The Compression Paradox in LLM Inference: Provider-Dependent Energy Effects of Prompt Compression

arXiv cs.CL / 3/26/2026

💬 OpinionSignals & Early TrendsIdeas & Deep AnalysisModels & Research

Key Points

  • The study tests prompt compression on 28,421 API trials across three LLM providers (OpenAI GPT-4o-mini, Anthropic Claude-3.5-Sonnet, DeepSeek-Chat) using multiple benchmarks and compression ratios.
  • It finds that compression can cause severe quality degradation, with benchmark pass rates dropping from 26.0% at the baseline to 1.5% at r=0.7.
  • Energy effects are highly provider-dependent: DeepSeek shows major output expansion under heavy compression (up to 21→798 tokens at r=0.3), driving energy increases as high as +2,140%.
  • In contrast, GPT-4o-mini exhibits mixed energy outcomes (including energy reductions at some ratios), indicating that input-token reduction alone cannot be assumed to improve inference efficiency.
  • The authors conclude that, for the evaluated settings, better energy–quality tradeoffs come from model selection and output-length control rather than prompt compression.

Abstract

The rapid proliferation of Large Language Models has created an environmental paradox: the very technology that could help solve climate challenges is itself becoming a significant contributor to global carbon emissions.
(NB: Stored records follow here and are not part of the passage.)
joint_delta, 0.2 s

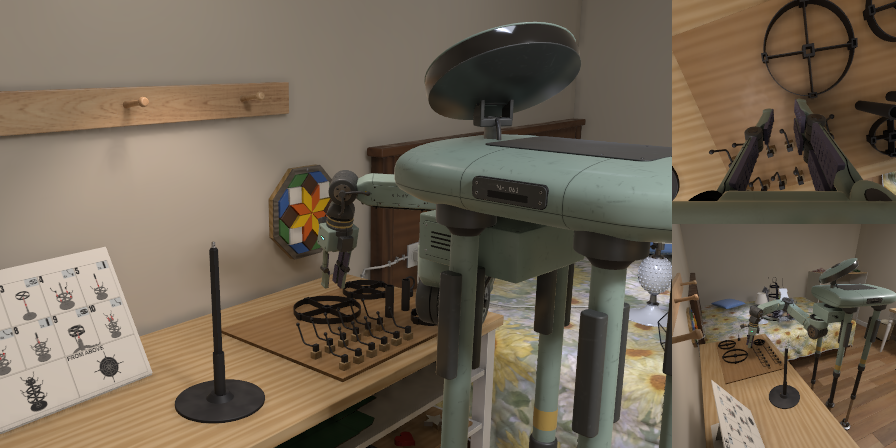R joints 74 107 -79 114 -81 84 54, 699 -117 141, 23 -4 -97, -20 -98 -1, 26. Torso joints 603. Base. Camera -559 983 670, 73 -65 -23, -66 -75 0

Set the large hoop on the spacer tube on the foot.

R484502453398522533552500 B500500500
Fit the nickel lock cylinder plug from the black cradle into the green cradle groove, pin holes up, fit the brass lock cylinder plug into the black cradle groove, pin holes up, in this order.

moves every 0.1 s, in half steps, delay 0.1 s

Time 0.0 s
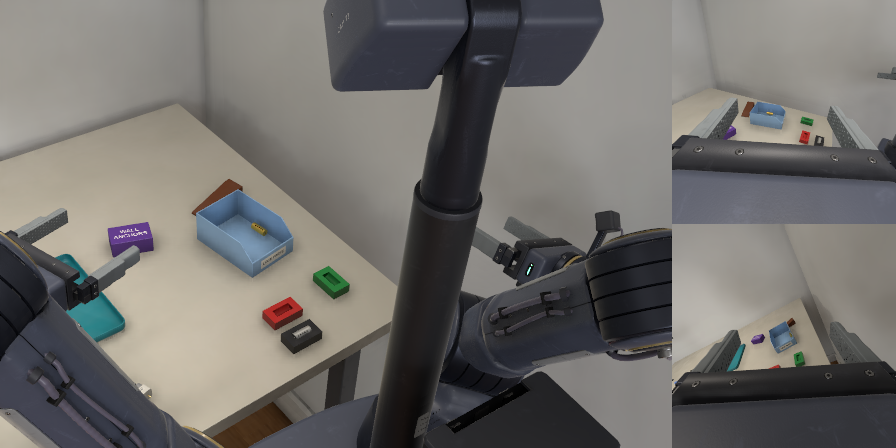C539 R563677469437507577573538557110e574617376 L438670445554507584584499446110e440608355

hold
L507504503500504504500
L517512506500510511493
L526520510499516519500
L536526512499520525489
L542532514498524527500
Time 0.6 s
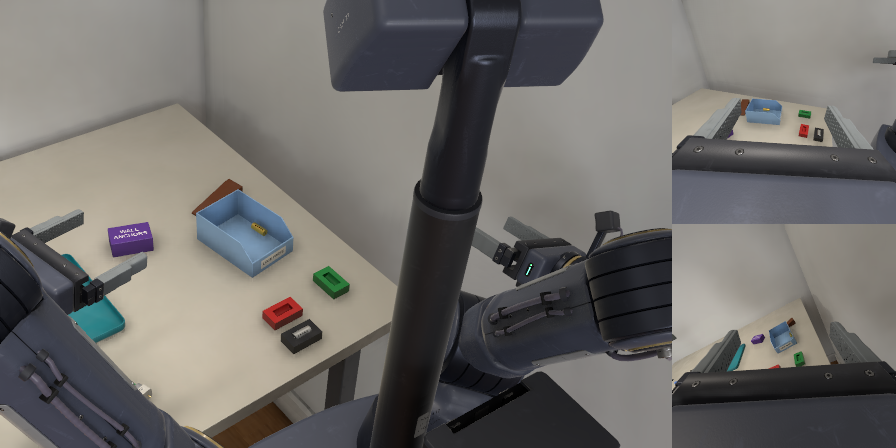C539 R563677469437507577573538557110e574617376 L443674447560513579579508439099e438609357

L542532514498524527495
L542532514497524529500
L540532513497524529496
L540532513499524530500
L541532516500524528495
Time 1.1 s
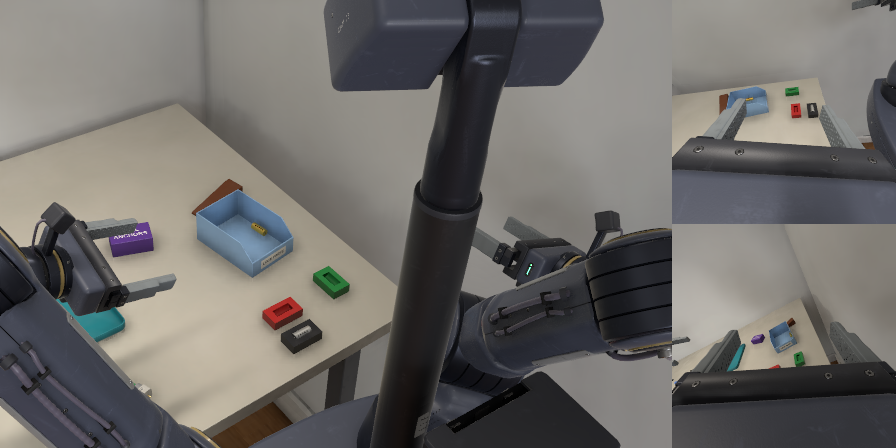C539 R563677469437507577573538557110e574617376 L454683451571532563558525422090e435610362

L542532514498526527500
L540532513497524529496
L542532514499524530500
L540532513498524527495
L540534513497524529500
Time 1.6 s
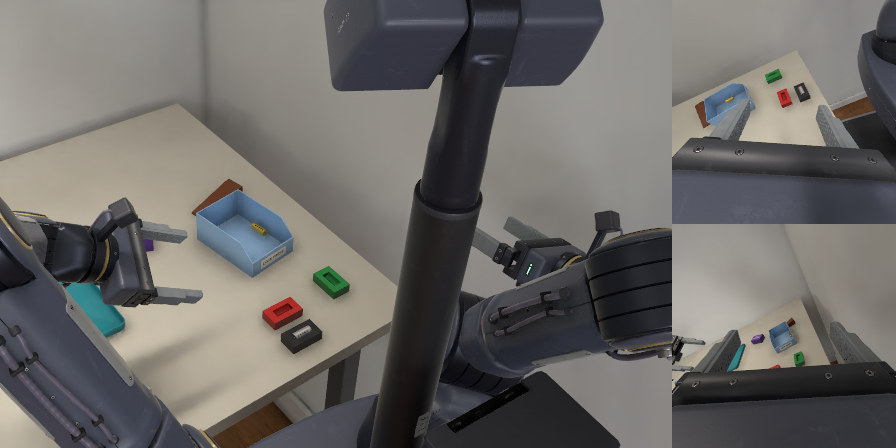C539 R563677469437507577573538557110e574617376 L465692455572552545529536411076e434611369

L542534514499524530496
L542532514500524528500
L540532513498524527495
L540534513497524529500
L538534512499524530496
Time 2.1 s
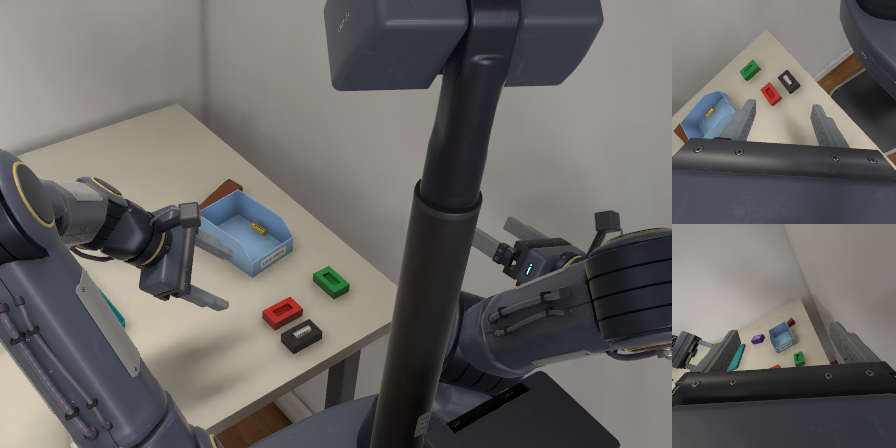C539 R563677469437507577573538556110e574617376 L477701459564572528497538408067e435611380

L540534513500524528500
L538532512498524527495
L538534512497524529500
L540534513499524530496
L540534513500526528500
We test whether prompt compression improves inference energy efficiency in 28,421 successful API trials (28,428 planned) across three providers (OpenAI GPT-4o-mini, Anthropic Claude-3.5-Sonnet, and DeepSeek-Chat), five benchmarks (HumanEval, MBPP, GSM8K, MATH, MMLU), and four compression ratios (r in {1.0, 0.7, 0.5, 0.3}). Energy is estimated with a token-based proxy calibrated against local direct measurements, and quality is tracked with benchmark pass rates. Compression produced substantial quality loss (overall pass rate 26.0% at baseline vs. 1.5% at r=0.7) and strongly provider-dependent energy behavior. DeepSeek exhibited output expansion under compression (21 to 798 tokens at r=0.3), corresponding to energy increases up to +2,140%, while GPT-4o-mini showed mixed effects including a reduction at r=0.5. These results indicate that input-token reduction alone is not a reliable energy optimization strategy in production inference. For the evaluated settings, model selection and output-length control provided more consistent energy-quality tradeoffs than prompt compression.